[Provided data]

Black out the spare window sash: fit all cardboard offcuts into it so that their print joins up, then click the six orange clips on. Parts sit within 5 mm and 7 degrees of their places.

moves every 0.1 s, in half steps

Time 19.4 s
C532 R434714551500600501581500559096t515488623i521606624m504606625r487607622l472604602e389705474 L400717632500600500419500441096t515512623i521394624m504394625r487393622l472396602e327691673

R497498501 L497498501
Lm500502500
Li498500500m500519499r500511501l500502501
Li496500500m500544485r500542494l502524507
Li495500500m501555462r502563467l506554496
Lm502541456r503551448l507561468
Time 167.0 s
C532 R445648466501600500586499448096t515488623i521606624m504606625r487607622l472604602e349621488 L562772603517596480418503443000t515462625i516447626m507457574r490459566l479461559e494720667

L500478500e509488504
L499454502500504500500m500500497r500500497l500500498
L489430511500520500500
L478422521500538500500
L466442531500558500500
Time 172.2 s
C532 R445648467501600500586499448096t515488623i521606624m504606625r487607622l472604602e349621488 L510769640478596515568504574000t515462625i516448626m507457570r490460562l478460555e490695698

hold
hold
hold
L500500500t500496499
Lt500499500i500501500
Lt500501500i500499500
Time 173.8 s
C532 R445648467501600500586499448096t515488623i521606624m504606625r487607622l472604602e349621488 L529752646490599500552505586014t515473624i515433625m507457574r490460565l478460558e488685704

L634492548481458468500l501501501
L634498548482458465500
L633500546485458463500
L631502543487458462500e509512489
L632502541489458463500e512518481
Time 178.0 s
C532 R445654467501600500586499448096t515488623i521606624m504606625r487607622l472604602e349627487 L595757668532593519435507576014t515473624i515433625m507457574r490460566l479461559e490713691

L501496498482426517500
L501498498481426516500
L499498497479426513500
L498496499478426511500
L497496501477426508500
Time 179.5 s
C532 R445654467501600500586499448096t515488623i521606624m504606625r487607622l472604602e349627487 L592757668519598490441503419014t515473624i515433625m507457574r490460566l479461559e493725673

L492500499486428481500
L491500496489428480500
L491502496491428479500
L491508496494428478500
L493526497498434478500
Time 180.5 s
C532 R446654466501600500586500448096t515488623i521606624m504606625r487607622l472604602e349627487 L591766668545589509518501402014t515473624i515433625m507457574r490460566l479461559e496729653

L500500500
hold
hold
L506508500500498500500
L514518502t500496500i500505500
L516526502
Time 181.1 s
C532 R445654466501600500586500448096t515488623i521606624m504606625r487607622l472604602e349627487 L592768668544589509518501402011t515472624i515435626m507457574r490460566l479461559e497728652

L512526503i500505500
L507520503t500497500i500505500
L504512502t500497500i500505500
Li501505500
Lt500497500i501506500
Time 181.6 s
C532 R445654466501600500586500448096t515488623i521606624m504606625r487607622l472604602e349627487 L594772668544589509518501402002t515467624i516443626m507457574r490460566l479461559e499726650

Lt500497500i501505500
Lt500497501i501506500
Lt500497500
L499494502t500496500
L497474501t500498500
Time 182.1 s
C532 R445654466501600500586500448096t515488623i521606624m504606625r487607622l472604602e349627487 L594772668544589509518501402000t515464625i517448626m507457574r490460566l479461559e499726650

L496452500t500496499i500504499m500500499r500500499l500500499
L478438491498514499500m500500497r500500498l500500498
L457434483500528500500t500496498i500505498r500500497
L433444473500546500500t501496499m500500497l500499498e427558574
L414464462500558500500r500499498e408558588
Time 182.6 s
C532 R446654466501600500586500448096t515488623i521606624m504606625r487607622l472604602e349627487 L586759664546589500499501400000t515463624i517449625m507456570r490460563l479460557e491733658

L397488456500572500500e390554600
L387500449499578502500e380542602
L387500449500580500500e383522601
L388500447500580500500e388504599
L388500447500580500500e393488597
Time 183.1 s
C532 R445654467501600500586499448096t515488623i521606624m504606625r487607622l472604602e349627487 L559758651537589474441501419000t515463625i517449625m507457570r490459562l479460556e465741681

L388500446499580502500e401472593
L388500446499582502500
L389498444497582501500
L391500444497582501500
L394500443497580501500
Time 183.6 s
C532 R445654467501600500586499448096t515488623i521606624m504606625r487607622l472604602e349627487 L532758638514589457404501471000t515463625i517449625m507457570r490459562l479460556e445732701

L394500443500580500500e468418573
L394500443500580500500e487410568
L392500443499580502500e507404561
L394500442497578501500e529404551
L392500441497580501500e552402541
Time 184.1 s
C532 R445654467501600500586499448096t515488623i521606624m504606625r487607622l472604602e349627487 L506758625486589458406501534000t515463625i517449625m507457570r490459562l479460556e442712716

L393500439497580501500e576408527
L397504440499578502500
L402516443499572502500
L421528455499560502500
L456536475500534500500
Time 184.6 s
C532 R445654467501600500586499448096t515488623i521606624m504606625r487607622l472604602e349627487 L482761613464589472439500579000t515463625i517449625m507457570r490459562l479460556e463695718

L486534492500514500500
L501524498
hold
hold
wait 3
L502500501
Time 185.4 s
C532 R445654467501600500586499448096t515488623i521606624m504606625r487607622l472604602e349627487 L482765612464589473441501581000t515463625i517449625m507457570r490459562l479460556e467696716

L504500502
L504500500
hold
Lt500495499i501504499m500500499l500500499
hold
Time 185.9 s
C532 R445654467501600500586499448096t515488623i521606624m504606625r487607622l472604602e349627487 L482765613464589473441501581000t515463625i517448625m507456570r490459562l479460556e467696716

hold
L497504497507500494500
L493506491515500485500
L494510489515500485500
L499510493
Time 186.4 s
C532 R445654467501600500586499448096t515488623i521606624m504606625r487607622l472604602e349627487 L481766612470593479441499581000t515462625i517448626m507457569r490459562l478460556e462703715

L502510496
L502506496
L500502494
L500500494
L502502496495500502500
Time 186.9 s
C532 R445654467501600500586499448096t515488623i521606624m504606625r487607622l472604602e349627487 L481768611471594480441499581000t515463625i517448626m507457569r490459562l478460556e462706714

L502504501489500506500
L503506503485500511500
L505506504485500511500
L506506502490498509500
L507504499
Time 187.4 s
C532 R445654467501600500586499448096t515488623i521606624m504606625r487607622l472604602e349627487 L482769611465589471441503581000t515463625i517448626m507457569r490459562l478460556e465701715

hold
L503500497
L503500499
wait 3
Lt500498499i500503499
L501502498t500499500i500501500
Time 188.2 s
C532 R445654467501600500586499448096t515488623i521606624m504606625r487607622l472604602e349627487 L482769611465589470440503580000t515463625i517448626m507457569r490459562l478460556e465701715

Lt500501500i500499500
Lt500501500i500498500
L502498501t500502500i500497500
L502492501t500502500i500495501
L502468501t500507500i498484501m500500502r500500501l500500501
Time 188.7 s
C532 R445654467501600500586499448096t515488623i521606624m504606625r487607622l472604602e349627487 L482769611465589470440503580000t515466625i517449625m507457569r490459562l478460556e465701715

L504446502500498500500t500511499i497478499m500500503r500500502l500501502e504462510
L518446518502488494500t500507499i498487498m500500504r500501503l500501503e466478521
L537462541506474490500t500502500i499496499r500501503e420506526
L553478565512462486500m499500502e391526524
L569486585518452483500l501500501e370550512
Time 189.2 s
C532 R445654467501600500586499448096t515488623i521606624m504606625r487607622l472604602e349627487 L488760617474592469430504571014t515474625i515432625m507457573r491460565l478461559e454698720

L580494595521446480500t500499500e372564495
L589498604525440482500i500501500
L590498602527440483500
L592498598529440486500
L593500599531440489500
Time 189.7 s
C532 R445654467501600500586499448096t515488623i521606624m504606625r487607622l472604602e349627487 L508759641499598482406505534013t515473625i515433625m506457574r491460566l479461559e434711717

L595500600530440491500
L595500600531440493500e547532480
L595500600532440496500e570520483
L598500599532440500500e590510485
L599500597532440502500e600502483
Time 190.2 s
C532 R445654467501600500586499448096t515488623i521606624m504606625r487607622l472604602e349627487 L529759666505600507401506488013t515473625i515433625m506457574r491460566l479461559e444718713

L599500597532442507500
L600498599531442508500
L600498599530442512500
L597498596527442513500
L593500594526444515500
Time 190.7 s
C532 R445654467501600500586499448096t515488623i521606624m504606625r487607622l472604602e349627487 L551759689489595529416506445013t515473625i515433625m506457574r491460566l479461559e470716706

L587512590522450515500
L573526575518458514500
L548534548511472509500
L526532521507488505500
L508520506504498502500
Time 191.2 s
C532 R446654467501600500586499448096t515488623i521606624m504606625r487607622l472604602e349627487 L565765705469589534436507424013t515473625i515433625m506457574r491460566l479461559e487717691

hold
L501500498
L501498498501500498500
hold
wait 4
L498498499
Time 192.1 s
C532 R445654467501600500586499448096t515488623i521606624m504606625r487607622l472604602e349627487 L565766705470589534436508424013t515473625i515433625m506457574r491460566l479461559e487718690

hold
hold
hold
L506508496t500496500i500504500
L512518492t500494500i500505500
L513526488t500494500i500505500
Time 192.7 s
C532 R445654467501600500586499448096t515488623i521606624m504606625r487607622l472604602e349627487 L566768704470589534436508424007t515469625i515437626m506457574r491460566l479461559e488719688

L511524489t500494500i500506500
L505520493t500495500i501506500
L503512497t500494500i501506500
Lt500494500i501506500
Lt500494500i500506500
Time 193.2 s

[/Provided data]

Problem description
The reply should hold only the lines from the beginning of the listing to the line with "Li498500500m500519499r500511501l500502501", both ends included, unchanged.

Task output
Black out the spare window sash: fit all cardboard offcuts into it so that their print joins up, then click the six orange clips on. Parts sit within 5 mm and 7 degrees of their places.

moves every 0.1 s, in half steps

Time 19.4 s
C532 R434714551500600501581500559096t515488623i521606624m504606625r487607622l472604602e389705474 L400717632500600500419500441096t515512623i521394624m504394625r487393622l472396602e327691673

R497498501 L497498501
Lm500502500
Li498500500m500519499r500511501l500502501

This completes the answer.